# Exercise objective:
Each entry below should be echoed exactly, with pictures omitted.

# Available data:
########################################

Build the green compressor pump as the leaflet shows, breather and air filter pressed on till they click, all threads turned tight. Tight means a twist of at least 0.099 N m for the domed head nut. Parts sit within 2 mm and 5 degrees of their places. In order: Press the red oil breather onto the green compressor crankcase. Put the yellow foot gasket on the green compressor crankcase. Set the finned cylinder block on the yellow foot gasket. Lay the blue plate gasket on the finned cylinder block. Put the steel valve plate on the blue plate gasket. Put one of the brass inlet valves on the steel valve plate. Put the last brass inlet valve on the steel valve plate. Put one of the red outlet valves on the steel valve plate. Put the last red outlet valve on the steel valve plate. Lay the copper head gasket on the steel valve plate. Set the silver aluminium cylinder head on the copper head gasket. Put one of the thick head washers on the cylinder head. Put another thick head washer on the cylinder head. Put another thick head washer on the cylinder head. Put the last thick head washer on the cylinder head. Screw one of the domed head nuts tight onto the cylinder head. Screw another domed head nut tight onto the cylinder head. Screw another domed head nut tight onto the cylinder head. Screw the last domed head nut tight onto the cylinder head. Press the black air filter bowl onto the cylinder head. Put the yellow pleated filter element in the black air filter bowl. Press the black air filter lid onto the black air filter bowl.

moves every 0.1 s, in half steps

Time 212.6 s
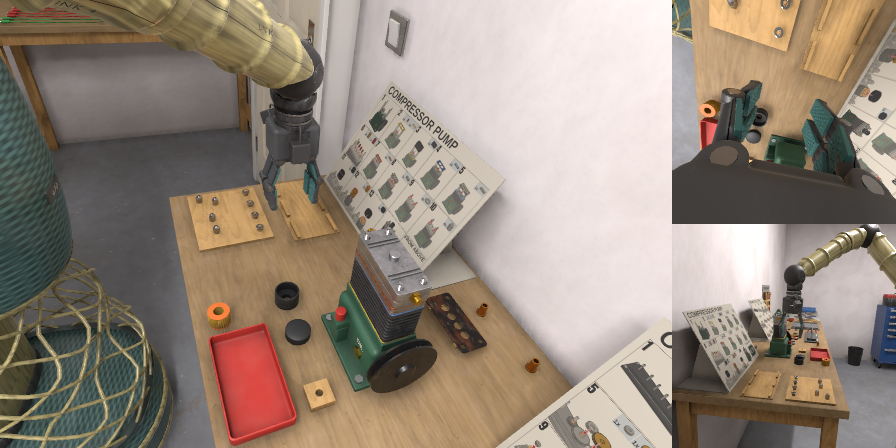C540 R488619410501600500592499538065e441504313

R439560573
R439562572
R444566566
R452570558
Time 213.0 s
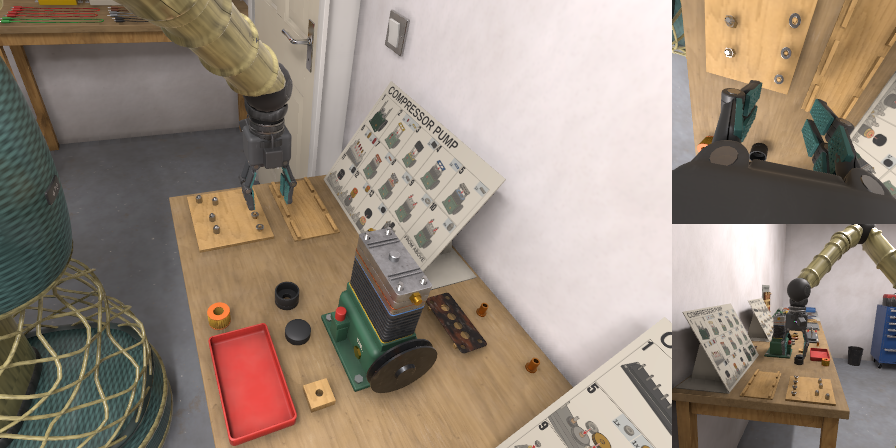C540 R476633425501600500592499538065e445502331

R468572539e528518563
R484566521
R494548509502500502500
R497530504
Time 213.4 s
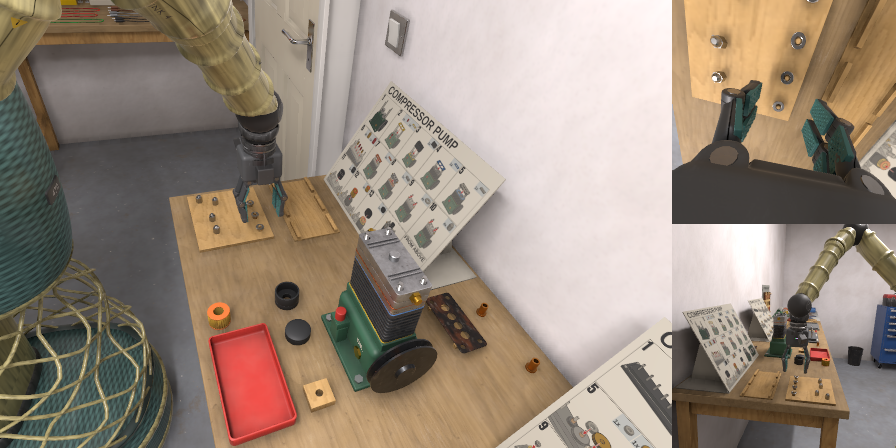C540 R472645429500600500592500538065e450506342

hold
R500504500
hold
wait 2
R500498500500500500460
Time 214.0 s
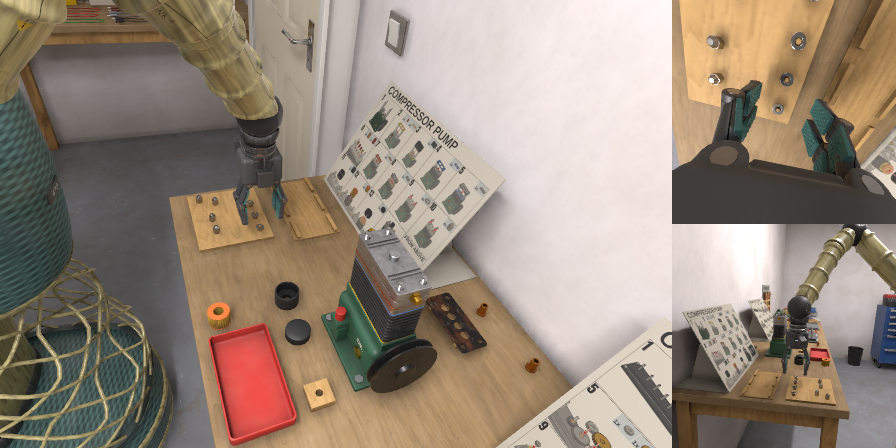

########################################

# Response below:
Build the green compressor pump as the leaflet shows, breather and air filter pressed on till they click, all threads turned tight. Tight means a twist of at least 0.099 N m for the domed head nut. Parts sit within 2 mm and 5 degrees of their places. In order: Press the red oil breather onto the green compressor crankcase. Put the yellow foot gasket on the green compressor crankcase. Set the finned cylinder block on the yellow foot gasket. Lay the blue plate gasket on the finned cylinder block. Put the steel valve plate on the blue plate gasket. Put one of the brass inlet valves on the steel valve plate. Put the last brass inlet valve on the steel valve plate. Put one of the red outlet valves on the steel valve plate. Put the last red outlet valve on the steel valve plate. Lay the copper head gasket on the steel valve plate. Set the silver aluminium cylinder head on the copper head gasket. Put one of the thick head washers on the cylinder head. Put another thick head washer on the cylinder head. Put another thick head washer on the cylinder head. Put the last thick head washer on the cylinder head. Screw one of the domed head nuts tight onto the cylinder head. Screw another domed head nut tight onto the cylinder head. Screw another domed head nut tight onto the cylinder head. Screw the last domed head nut tight onto the cylinder head. Press the black air filter bowl onto the cylinder head. Put the yellow pleated filter element in the black air filter bowl. Press the black air filter lid onto the black air filter bowl.

moves every 0.1 s, in half steps

Time 212.6 s
C540 R488619410501600500592499538065e441504313

R439560573
R439562572
R444566566
R452570558
Time 213.0 s
C540 R476633425501600500592499538065e445502331

R468572539e528518563
R484566521
R494548509502500502500
R497530504
Time 213.4 s
C540 R472645429500600500592500538065e450506342

hold
R500504500
hold
wait 2
R500498500500500500460
Time 214.0 s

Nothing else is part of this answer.